С восьми часов — то есть с момента отбытия Матрены в неизвестность и до возвращения Виктора — в квартире не происходило ничего достойного упоминания; по крайней мере, мои информаторы не смогли сообщить мне ничего существенного. Коридор был пуст и соседи за это время не встречались и друг друга не видели. Конечно, какие-то движения и перемещения жильцов за это время происходили: приблизительно в девять часов Жигунова кормила мужа ужином, Калерия тоже себе что-то варила, Антон появлялся на кухне, чтобы наполнить чайник, кто-то выходил в туалет и по другим надобностям — некая мелкая, не привлекающая чужого внимания внутриквартирная жизнь продолжалась, но, в основном, все соседи сидели по своим норкам, и практически никаких сведений об этом периоде времени у меня нет.

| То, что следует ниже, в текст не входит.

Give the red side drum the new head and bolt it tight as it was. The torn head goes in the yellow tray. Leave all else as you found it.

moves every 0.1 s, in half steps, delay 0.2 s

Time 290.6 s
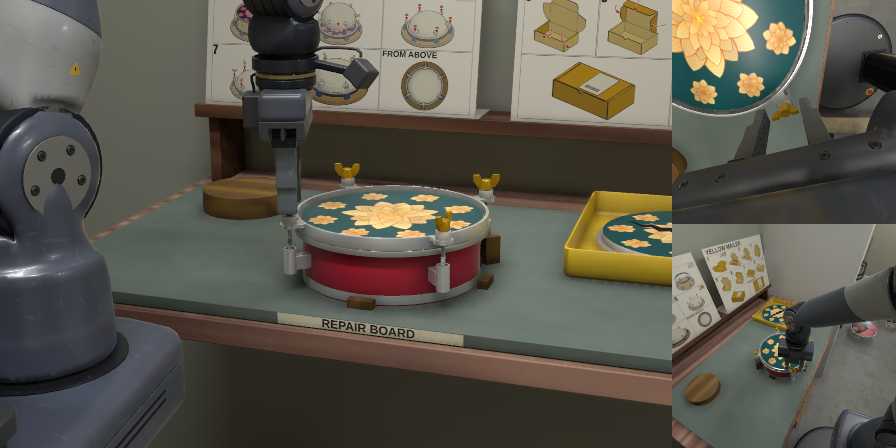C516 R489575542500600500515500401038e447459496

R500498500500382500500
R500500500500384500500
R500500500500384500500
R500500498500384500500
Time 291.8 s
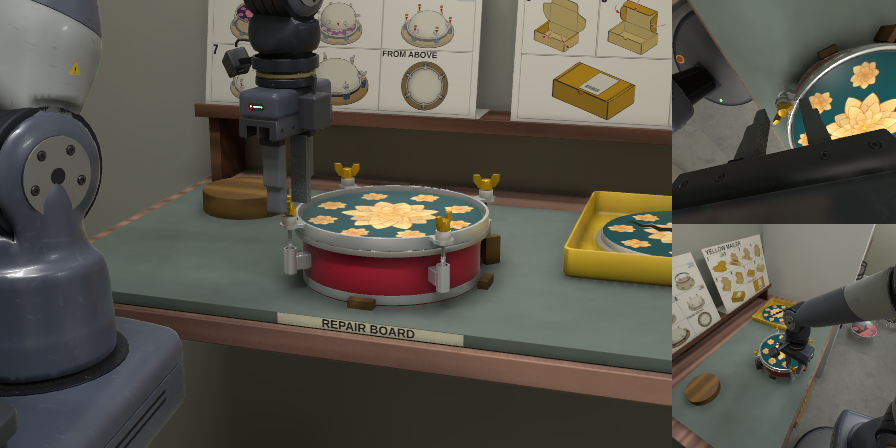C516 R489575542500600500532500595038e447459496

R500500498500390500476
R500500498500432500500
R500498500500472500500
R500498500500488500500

Можно только упомянуть, что Калерия, соснув, по ее словам, пару часов, уселась шить передничек своей внучатой племяннице и, заработавшись, просидела с ним почти до двенадцати часов, а Антон и вовсе бездельничал. Ничем серьезным заниматься он не мог. В голове всё время крутились невеселые мысли о том, что, хотя в связи с новыми обстоятельствами отпал вопрос о том, подчиняться ли ему ультиматуму Жигунова или же все-таки его проигнорировать и поступать по своему усмотрению, но зато теперь в ближайшей перспективе маячил разговор с руководительницей дома престарелых — и разговор, тут можно было не сомневаться, крайне неприятный и непонятно чем грозящий. И вообще всё было запутанным, скомканным, бестолковым и, в конечном счете, унизительным. Он чувствовал себя попавшим в нелепое и, если смотреть со стороны, смешное положение. Как из него выбираться и что делать дальше, было неясно. А потому, доев оставшиеся сардельки и попив чаю, он завалился на кровать и с целью хоть как-то отвлечься взялся перечитывать первый том когда-то любимого «Графа Монте-Кристо». «Ничто другое в голову не лезло», — как он потом рассказывал.